Re: making update/delete of inheritance trees scale better

From: Robert Haas <robertmhaas(at)gmail(dot)com>
To: Tom Lane <tgl(at)sss(dot)pgh(dot)pa(dot)us>
Cc: Amit Langote <amitlangote09(at)gmail(dot)com>, Heikki Linnakangas <hlinnaka(at)iki(dot)fi>, Ashutosh Bapat <ashutosh(dot)bapat(dot)oss(at)gmail(dot)com>, PostgreSQL-development <pgsql-hackers(at)postgresql(dot)org>
Subject: Re: making update/delete of inheritance trees scale better
Date: 2021-02-05 21:05:43
Message-ID: CA+TgmobYSpQKo3wJOZM3LUGtOp_OZr4+sB2ehUxMwHp67BDi1Q@mail.gmail.com
Views: Raw Message | Whole Thread | Download mbox | Resend email
Thread:
Lists: pgsql-hackers

On Fri, Feb 5, 2021 at 12:06 PM Tom Lane <tgl(at)sss(dot)pgh(dot)pa(dot)us> wrote:
> You do realize that we're just copying Datums from one level to the
> next? For pass-by-ref data, the Datums generally all point at the
> same physical data in some disk buffer ... or if they don't, it's
> because the join method had a good reason to want to copy data.

I am older and dumber than I used to be, but I'm amused at the idea
that I might be old enough and dumb enough not to understand this.
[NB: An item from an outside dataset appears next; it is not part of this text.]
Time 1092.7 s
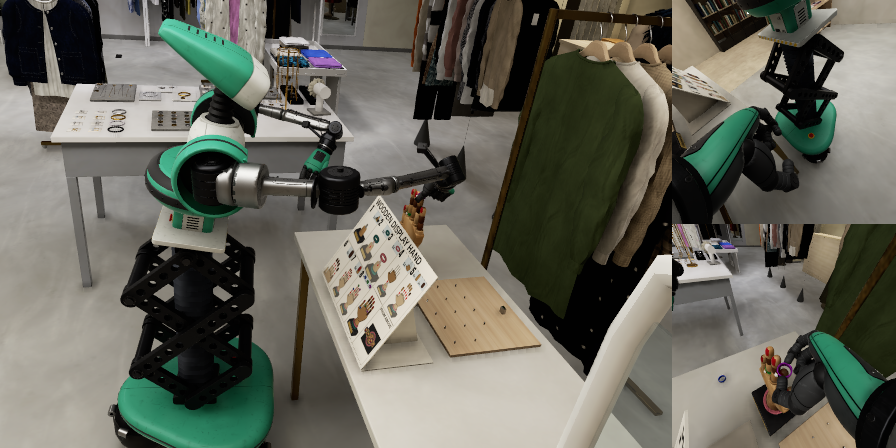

To
be honest, given that we are just copying the datums, I find it kind
of surprising that it causes us pain, but it clearly does. If you
think it's not an issue, then what of the email from Amit Langote to
which I was responding, or his earlier message at
http://postgr.es/m/CA+HiwqHUkwcy84uFfUA3qVsyU2pgTwxVkJx1uwPQFSHfPz4rsA@mail.gmail.com
which contains benchmark results?

As to why it causes us pain, I don't have a full picture of that.
Target list construction is one problem: we build all these target
lists for intermediate notes during planning and they're long enough
-- if the user has a bunch of columns -- and planning is cheap enough
for some queries that the sheer time to construct the list shows up
noticeably in profiles. I've seen that be a problem even for query
planning problems that involve just one table: a test that takes the
"physical tlist" path can be slower just because the time to construct
the longer tlist is significant and the savings from postponing tuple
deforming isn't. It seems impossible to believe that it can't also
hurt us on join queries that actually make use of a lot of columns, so
that they've all got to be included in tlists at every level of the
join tree. I believe that the execution-time overhead isn't entirely
trivial either. Sure, copying an 8-byte quantity is pretty cheap, but
if you have a lot of columns and you copy them a lot of times for each
of a lot of tuples, it adds up. Queries that do enough "real work"
e.g. calling expensive functions, forcing disk I/O, etc. will make the
effect of a bunch of x[i] = y[j] stuff unnoticeable, but there are
plenty of queries that don't really do anything expensive -- they're
doing simple joins of data that's already in memory. Even there,
accessing buffers figures to be more expensive because it's shared
memory with locking and cache line contention; but I don't think that
means we can completely ignore the performance impact of backend-local
computation. b8d7f053c5c2bf2a7e8734fe3327f6a8bc711755 is a good
example of getting a significant gain by refactoring to reduce
seemingly trivial overheads -- in that case, AIUI, the benefits are
around fewer function calls and better CPU branch prediction.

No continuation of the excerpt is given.